August 1, 2010

The Closer Choice

With Octavio Dotel in Los Angeles and Kent Tekulve unavailable, the choice of closer for the rest of 2010 comes down to two men - Evan Meek and Joel Hanrahan. John Russell hasn't named a closer yet so let's take a look at the choices:

Meek is 4-3 with a 1.23 ERA in 48 games. In 58 innings he's allowed 35 hits, 16 walks and struck out 49.

Hanrahan is 2-1 with a 3.35 ERA in 47 games. In 46 innings he's allowed 32 hits, 14 walks and struck out 63.

Meek employs a full four pitch arsenal including a 95 mph fastball, 93 mph cutter, 83 mph slider and 81 mph curveball. Hanrahan is a two pitch guy and both are good, a 96 mph fastball and an 86 mph slider.

There's really not a bad choice here. Both guys have been unhittable for long stretches. They clearly have great stuff; this is visible even from the upper deck.

My choice to close would be Hanrahan. He has classic closer stuff and is flat out unhittable when he's on. He's struck out an unreal 34% of batters this season. His two-pitch stuff plays well in a one-inning role; he's thrown more than one frame only twice this year.

For the setup man, I want a guy who can go two innings. Who out of Steven Jackson, Wil Ledezma, and Sean Gallagher do you want to see protecting a one run lead in the seventh? Meek has pitched more than an inning 13 times already and with his four-pitch arsenal is suited to that role.

I would advocate that Hanrahan closes even conceding that Meek is the better pitcher. When asked if Meek should have his own scoreboard video, 17 out of 18 WFC Blog voters said "Hell yes." He'll probably only get that if he's closing. But a top setup man will pitch in more games, throw more innings, and usually throw in more high-leverage situations than a closer. Whereas the closer faces whoever is due up in the ninth inning, a relief ace/setup man like Meek can be deployed whenever the opposing team's big bats are due up or a rally needs to be stopped.
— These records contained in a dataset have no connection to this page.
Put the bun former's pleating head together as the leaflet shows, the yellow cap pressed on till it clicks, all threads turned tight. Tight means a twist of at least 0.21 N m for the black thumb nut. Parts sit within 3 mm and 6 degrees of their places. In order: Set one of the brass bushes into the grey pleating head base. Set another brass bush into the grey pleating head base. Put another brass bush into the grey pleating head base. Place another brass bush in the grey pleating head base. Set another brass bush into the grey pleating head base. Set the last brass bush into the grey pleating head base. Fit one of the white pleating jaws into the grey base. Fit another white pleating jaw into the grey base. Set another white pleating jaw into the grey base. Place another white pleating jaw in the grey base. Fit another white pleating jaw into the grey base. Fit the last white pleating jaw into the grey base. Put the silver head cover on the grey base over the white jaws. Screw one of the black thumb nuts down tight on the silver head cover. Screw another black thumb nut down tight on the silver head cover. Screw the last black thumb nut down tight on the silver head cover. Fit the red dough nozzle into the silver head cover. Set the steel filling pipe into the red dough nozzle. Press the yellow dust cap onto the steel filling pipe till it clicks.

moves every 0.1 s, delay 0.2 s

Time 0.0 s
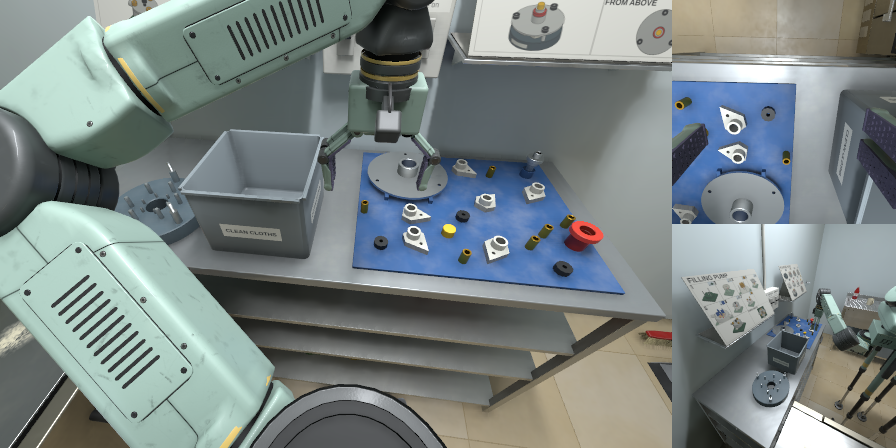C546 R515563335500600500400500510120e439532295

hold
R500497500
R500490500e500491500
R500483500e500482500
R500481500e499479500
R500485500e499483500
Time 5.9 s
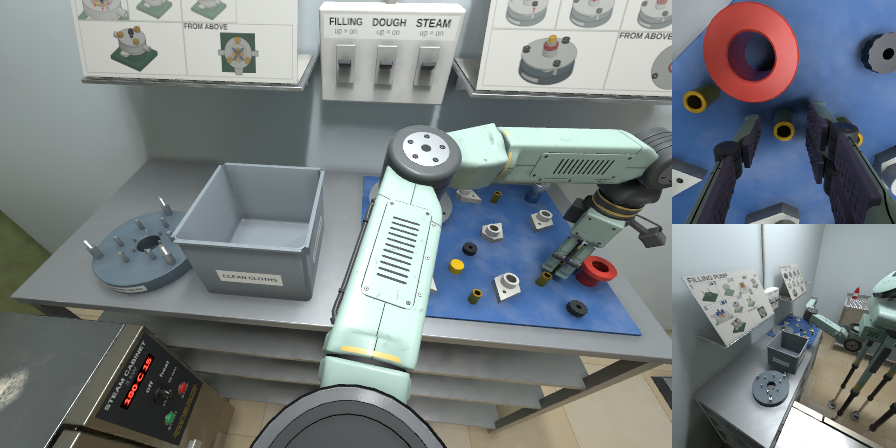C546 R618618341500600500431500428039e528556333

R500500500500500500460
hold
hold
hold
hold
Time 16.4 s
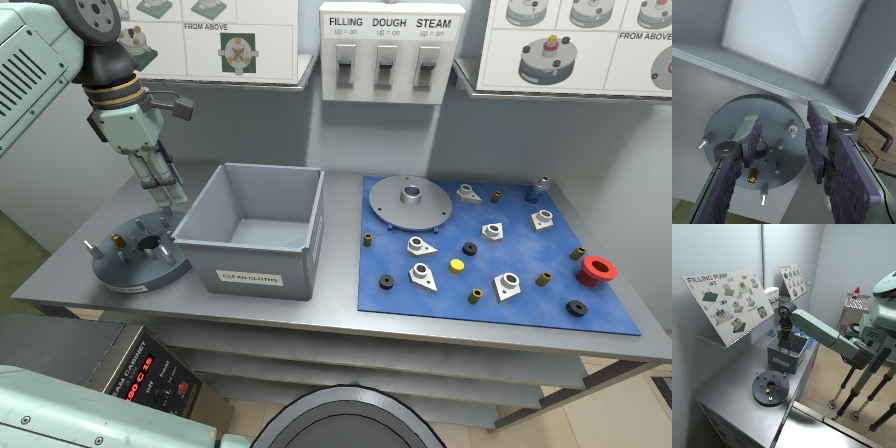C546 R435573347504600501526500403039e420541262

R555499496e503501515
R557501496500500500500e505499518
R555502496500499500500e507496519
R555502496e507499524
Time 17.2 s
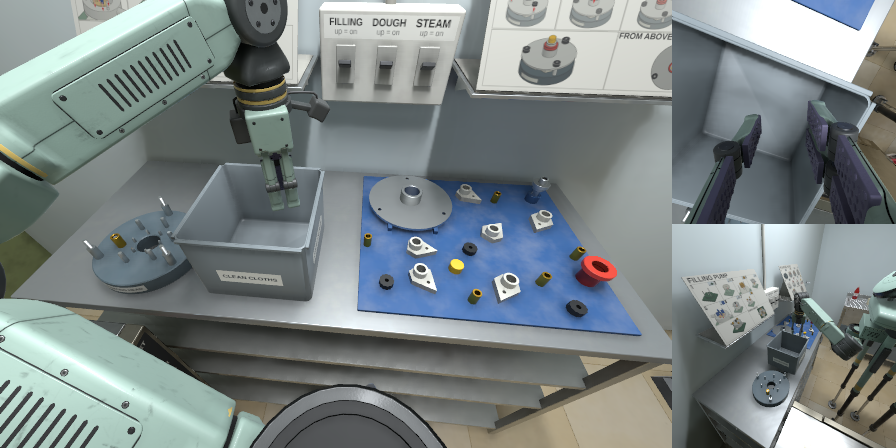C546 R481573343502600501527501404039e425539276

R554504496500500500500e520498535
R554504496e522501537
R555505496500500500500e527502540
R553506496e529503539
I have seen some speculation that the two will split the role. This would be by far my least favorite choice. Both guys are great setup men but there are always certain setup men who can't handle a closing role. The Pirates will have somewhere around 12 to 15 save opportunities the rest of the year. That's enough to pick one guy and really evaluate whether he can close in 2011; it's also enough to give two guys an incredibly small sample size of save opportunities and learn nothing.